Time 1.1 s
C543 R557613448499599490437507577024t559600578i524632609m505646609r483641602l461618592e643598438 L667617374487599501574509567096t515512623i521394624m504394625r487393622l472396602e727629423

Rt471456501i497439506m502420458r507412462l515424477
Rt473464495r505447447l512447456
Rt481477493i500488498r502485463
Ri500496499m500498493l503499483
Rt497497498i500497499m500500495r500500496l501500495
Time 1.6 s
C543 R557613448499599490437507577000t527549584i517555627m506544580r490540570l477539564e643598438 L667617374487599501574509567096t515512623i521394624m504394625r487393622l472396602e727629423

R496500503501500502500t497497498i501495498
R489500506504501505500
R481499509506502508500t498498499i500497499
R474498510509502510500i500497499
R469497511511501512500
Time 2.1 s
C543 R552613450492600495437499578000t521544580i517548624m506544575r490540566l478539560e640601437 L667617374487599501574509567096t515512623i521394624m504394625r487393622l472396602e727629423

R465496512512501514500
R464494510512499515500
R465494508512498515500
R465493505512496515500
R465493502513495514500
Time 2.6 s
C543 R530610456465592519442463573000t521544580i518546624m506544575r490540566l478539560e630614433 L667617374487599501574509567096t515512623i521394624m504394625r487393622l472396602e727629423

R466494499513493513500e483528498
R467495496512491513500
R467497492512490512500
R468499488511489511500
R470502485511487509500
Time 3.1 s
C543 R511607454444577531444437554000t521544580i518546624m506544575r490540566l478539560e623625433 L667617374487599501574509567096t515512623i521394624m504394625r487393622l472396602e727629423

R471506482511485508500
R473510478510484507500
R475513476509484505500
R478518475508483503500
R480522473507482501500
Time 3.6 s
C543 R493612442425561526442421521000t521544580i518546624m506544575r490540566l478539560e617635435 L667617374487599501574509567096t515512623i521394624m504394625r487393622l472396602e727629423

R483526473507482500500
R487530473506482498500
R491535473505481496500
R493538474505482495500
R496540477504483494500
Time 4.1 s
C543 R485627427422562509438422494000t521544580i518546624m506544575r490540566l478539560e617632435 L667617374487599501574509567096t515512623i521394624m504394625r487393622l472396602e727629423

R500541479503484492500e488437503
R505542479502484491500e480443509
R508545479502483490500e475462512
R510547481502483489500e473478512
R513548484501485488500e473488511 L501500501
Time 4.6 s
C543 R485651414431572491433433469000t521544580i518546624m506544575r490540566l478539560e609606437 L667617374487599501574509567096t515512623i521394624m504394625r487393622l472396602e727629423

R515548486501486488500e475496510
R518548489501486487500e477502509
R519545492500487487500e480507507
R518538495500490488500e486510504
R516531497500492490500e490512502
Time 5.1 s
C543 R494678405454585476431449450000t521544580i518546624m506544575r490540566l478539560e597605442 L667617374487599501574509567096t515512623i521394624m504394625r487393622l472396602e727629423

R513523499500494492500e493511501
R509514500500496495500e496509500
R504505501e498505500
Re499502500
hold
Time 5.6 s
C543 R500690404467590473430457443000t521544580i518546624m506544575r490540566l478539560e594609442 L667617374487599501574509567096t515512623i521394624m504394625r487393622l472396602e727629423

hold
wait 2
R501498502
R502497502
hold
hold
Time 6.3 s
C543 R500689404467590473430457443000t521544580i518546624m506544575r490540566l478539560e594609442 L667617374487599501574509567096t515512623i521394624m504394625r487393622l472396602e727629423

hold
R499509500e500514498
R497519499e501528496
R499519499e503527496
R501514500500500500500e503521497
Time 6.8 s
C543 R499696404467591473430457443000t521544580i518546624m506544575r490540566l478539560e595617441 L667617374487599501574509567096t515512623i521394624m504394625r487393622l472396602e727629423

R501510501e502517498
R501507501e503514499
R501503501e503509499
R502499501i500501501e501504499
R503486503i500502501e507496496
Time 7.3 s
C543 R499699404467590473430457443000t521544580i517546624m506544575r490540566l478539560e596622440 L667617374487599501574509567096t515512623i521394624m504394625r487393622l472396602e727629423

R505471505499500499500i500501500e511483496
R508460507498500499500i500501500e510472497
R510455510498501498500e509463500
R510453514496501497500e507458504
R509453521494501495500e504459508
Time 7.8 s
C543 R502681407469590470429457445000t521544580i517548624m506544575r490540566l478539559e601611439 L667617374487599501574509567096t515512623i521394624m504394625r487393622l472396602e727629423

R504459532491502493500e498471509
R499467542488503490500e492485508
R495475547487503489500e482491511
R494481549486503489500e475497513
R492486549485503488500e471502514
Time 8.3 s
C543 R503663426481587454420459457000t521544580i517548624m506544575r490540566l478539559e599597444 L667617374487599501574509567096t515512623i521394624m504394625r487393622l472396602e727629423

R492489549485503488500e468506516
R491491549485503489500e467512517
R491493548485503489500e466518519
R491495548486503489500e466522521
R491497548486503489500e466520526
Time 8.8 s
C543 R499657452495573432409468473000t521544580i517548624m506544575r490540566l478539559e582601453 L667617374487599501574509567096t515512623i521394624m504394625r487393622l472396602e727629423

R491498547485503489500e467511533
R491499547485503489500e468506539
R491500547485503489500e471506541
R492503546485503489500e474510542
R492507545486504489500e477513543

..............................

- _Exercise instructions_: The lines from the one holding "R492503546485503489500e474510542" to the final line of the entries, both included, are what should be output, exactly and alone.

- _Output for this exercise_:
R492503546485503489500e474510542
R492507545486504489500e477513543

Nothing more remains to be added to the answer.